Singh v. Sessions
690 F. App'x 39
| 2d Cir. | 2017Background
- Khushwant Singh, an Indian national, applied for asylum, withholding of removal, and CAT relief after leaving India, alleging harassment and threats by government authorities.
- An Immigration Judge denied relief, finding Singh not credible; the BIA affirmed on April 21, 2016. Singh petitioned for review in the Second Circuit.
- Principal factual disputes centered on whether Singh or his family were harassed, threatened, or tortured by Indian police and whether Singh hid with relatives for over a year.
- The IJ relied on perceived internal inconsistencies between Singh’s oral testimony, his written statements, and documentary evidence (including a party letter and his father’s affidavit).
- The IJ also cited Singh’s evasive, nonresponsive demeanor on cross-examination and the absence of corroborating evidence for key claims.
- Because all claims (asylum, withholding, CAT) rested on the same factual predicate, the adverse credibility ruling was dispositive.
Issues
| Issue | Singh's Argument | Sessions' Argument | Held |
|---|---|---|---|
| Whether IJ properly found Singh not credible | Testimony and documents show harassment/threats; inconsistencies excusable or due to confusion | Testimony contained material inconsistencies, evasiveness, and lack of corroboration | Court upheld adverse credibility finding as supported by substantial evidence |
| Whether documentary evidence reconciled inconsistencies | Party letter and father’s affidavit corroborate harassment/torture | Documents conflicted with Singh’s testimony and raised additional discrepancies | Documents did not rehabilitate Singh; they heightened inconsistencies |
| Whether Singh’s demeanor and responsiveness justified disbelief | Any confusion attributable to interpreter or stress | Nonresponsive and evasive testimony on cross-examination supported adverse inference | Court credited IJ’s observation of nonresponsiveness and affirmed credibility ruling |
| Whether failure to corroborate was excusable | Fear for helpers’ safety explained lack of corroboration | Failure to provide available corroboration undermines credibility | Court held lack of corroboration permissible basis to deny relief |
Key Cases Cited
- Yun-Zui Guan v. Gonzales, 432 F.3d 391 (2d Cir. 2005) (court may review both BIA and IJ decisions)

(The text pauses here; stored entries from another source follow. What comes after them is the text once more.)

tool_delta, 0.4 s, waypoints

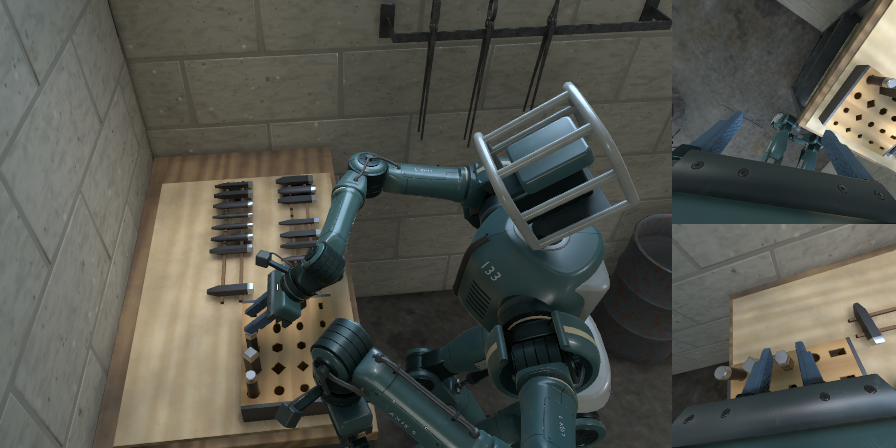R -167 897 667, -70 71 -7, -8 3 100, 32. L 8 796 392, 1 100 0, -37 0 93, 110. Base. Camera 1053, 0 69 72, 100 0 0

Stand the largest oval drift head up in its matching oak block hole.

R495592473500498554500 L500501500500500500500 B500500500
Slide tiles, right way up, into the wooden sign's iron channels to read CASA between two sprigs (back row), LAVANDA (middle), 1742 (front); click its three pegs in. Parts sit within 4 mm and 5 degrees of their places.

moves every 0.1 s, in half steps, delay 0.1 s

- Xiu Xia Lin v. Mukasey, 534 F.3d 162 (2d Cir. 2008) (standards for adverse credibility under totality of circumstances)
- Xian Tuan Ye v. Dep’t of Homeland Sec., 446 F.3d 289 (2d Cir. 2006) (single material inconsistency can support adverse credibility)

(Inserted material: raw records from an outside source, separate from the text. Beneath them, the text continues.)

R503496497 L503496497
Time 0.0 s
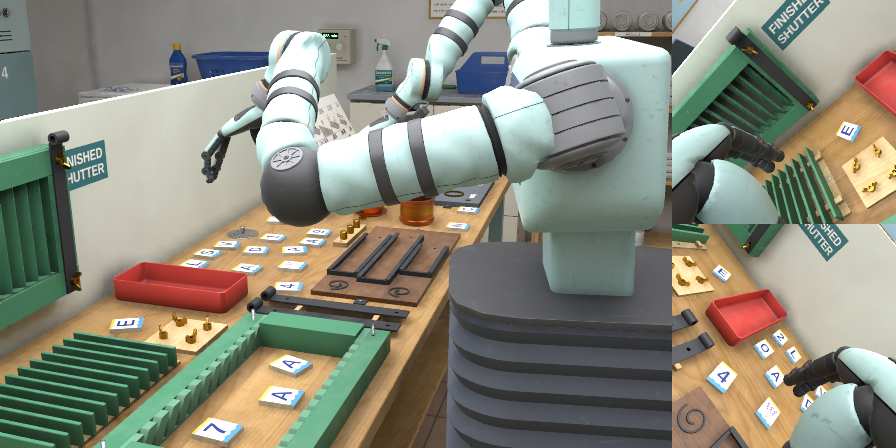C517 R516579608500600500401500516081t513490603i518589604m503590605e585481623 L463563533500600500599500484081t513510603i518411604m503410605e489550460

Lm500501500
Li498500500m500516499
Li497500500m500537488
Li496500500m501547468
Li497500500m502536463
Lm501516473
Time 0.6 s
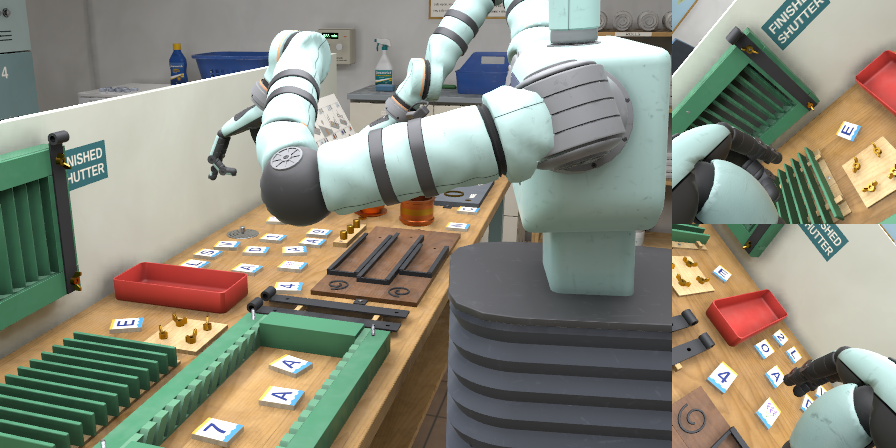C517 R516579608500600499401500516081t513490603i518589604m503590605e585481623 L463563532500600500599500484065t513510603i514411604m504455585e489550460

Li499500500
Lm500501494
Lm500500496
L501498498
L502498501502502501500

- Majidi v. Gonzales, 430 F.3d 77 (2d Cir. 2005) (applicant must do more than offer plausible explanation to overturn credibility finding)
- Jin Chen v. U.S. Dep’t of Justice, 426 F.3d 104 (2d Cir. 2005) (deference to IJ credibility findings)

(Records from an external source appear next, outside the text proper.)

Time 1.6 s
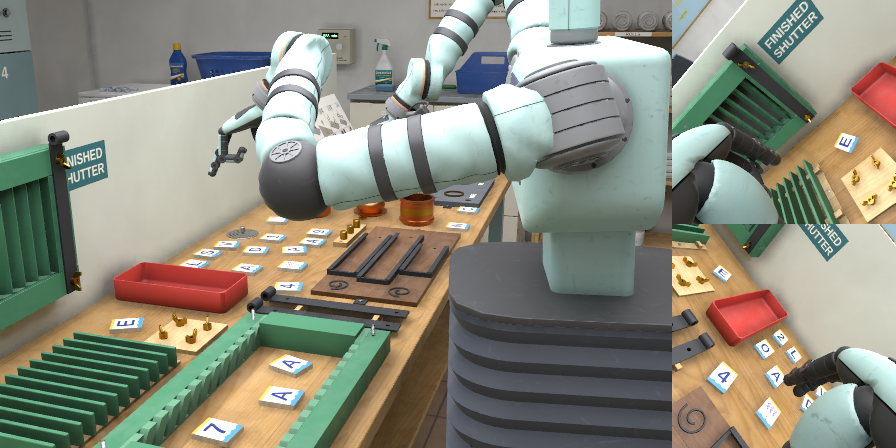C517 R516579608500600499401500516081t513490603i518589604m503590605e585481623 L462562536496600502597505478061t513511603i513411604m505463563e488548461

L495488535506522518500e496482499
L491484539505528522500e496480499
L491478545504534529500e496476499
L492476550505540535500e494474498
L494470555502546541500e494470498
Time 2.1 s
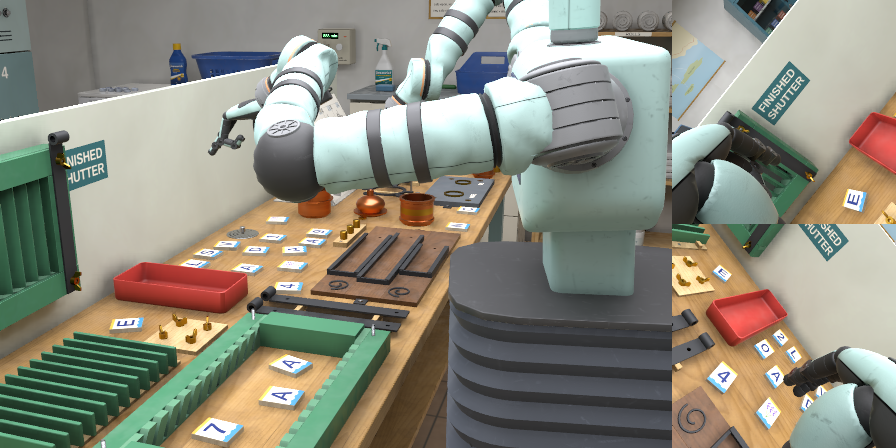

- Shu Wen Sun v. BIA, 510 F.3d 377 (2d Cir. 2007) (evasive, nonresponsive testimony supports adverse credibility)
- Biao Yang v. Gonzales, 496 F.3d 268 (2d Cir. 2007) (failure to corroborate bears on credibility)
- Paul v. Gonzales, 444 F.3d 148 (2d Cir. 2006) (adverse credibility dispositive when all claims share same factual predicate)
- Zhou Yun Zhang v. U.S. INS, 386 F.3d 66 (2d Cir. 2004) (standard for overturning credibility findings)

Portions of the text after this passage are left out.